Begbie View Elementary and Columbia Park received a failing grade from the Fraser Institute, who released its annual report card on April 10, but a Begbie View teacher and the SD 19 superintendent say the results are not an accurate measure of academic success. (file photo)

Begbie View Elementary and Columbia Park received a failing grade from the Fraser Institute, who released its annual report card on April 10, but a Begbie View teacher and the SD 19 superintendent say the results are not an accurate measure of academic success. (file photo)

Teacher and superintendent say elementary schools failing grades are not representative of students academic performance

The rankings (based on a province wide standardized test) have a contentious past and have been heavily criticized by Teachers associations across the province

The Fraser Institute’s annual report card results are in, and two of Revelstoke’s elementary schools received failing grades, ranking below the provincial average, among the bottom seventy schools in the province.

The conservative think tank released its annual Report Card on British Columbia’s Elementary Schools on April 10, giving Begbie View Elementary an overall grade of 2.9 out of ten, and Columbia Park a grade of 3.5 out of ten, down from 4.4 and 5.9 last year.

Those scores rank Begbie View 903 and Columbia Park 877 in the province out of a total of 946 elementary schools.

The Institute’s rankings are derived from the province wide Foundation Skills Assessment (FSA) results and based on ten academic indicators.

The reports authors take the average grade four and grade seven FSA scores in writing, reading, and math, and the difference between male and female students in their FSA scores, into account. The annual report also takes into account the number of students who were absent or exempted from writing the test.

According to the report 46.5 per cent of the FSA tests at Begbie View and 53.5 per cent of the tests at Columbia Park were not written, which accounts for the low rank of the two local elementary schools.
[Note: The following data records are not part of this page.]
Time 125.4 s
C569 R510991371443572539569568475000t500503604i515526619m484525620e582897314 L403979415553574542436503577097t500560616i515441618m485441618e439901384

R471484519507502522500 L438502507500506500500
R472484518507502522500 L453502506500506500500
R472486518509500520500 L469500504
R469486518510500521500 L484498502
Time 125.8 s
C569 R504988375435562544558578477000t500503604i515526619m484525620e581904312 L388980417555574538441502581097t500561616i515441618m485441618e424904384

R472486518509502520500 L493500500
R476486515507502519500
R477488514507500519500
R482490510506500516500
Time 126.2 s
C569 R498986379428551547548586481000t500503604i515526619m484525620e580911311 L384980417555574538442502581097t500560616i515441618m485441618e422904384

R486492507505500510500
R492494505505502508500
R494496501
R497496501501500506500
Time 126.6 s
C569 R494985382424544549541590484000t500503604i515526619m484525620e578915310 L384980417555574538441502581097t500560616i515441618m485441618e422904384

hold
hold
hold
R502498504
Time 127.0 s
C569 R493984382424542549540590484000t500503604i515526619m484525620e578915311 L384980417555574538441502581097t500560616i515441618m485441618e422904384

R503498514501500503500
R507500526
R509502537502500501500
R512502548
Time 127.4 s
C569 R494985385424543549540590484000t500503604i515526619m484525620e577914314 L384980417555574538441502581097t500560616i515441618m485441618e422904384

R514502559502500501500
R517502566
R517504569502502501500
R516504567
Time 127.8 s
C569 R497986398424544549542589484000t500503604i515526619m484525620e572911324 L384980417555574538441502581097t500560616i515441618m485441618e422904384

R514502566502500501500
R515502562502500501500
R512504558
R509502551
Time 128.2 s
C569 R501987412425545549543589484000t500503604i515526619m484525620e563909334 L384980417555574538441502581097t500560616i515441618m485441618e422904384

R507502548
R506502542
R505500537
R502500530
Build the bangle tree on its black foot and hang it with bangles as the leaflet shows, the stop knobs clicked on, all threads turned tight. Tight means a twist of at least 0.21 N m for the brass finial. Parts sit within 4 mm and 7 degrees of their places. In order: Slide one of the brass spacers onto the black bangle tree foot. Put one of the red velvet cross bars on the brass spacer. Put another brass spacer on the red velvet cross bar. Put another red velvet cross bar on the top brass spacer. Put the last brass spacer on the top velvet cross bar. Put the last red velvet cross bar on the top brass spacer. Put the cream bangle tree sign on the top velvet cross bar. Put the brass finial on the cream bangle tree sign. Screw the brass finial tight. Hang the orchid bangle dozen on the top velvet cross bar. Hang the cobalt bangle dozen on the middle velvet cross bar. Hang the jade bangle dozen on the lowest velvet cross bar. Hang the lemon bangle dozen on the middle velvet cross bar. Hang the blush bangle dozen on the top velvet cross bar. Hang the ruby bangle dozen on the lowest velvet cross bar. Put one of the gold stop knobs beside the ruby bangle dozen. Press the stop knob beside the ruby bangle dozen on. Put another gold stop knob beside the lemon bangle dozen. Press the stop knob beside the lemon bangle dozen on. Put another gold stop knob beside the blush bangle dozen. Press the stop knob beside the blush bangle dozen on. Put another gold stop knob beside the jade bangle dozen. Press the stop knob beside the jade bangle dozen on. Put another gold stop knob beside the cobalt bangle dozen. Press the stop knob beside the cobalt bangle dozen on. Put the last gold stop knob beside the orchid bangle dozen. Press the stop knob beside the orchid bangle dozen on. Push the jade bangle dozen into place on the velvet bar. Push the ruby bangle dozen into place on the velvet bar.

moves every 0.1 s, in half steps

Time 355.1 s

Of the FSA tests that were completed, the report found that an average of half were “below expectations.”

Mike Hooker, School District 19 superintendent, says the institute’s rankings are not an accurate measure of school performance, and that participation rates in the FSA tests have plummeted over the last five years because parents have requested that their children be removed from the assessments following public criticism of the tests by the B.C. Teachers Federation. (BCTF)

“Over the past five years participation rates in the FSA continued to decrease as parents requested that their children be removed from the program,” wrote Hooker in an e-mailed statement to the Review. “This was largely due to the public criticism of the assessment by the BCTF.”

A social media post from the BCTF on April 22 called the Fraser Institute Rankings “bogus” and “useless clickbait.”

Those statements were buttressed by a Begbie View Elementary teacher who called the FSA “a flawed system of determining academic success with a contentious past,” and said local parents are extremely engaged in their children’s learning and don’t want their children participating in what they don’t see as valuable to their child’s education.

The teacher called the ranking insulting to the local school district, and said students know that it has no learning impact for them or on their grades, and that because of that many of the children who do take the test are not engaged or interested in applying themselves.

They said that could account for the low scores of the local respondents, and praised the local school district and its administrators and teachers, calling them, “second to none.”

“We need to be really proud of our school and of our district. I go around the province for conferences and when people hear you’re from Revelstoke, the response is always really positive. We are modelled around the province by other districts, and (the Fraser Insitute ranking) is really insulting to what we do. Our administrators and teachers are second to none,” said the teacher.

The FSA scores have been heavily criticized by teachers unions and associations across the province for over a decade.

RELATED: B.C. school trustees ask province not to release FSA results

Last year the BC School Trustees Association sent a letter to the Education Minister asking they not be released as they result in schools getting ranked ‘unfairly.’

The letter singled out the Fraser Institute’s annual report card.

The BCTF has since called on the province to develop a new and different way to assess students, encouraging parents to have their kids not participate in the test, which does not affect their overall grade.

In 2017 BCTF president wrote that “a single test should not be used to rank the quality of a school,” noting that the FSA “ignores the rich variety of learning and experience” students have in the classroom.

Hooker said changes have been made this past year to the FSA and that participation rates in the revised FSA have gone up significantly.

The ministry said that the changes were the result of the advice of the Advisory Group on Provincial Assessment and part of the new curriculum.

The new FSA was developed by 40 B.C. educators by the BCTF, the Federation of Independent School Associations, and the First Nations School Assocation.

Though this years results put SD 19 below the provincial average, Hooker said the school district is not concerned with the Fraser Institute rankings and that the local board of education tracks its success in meetings where principals present their annual reports, chronicling challenges and successes.

He called the data far too limited to be an accurate measure or indicator of academic performance.

“As for the Fraser report card, we won’t be celebrating a high RSS ranking, nor will we be concerned with about the rankings of two of our elementary schools,” wrote Hooker. “The data used is much too limited to even begin to connect it to the performance of our schools.”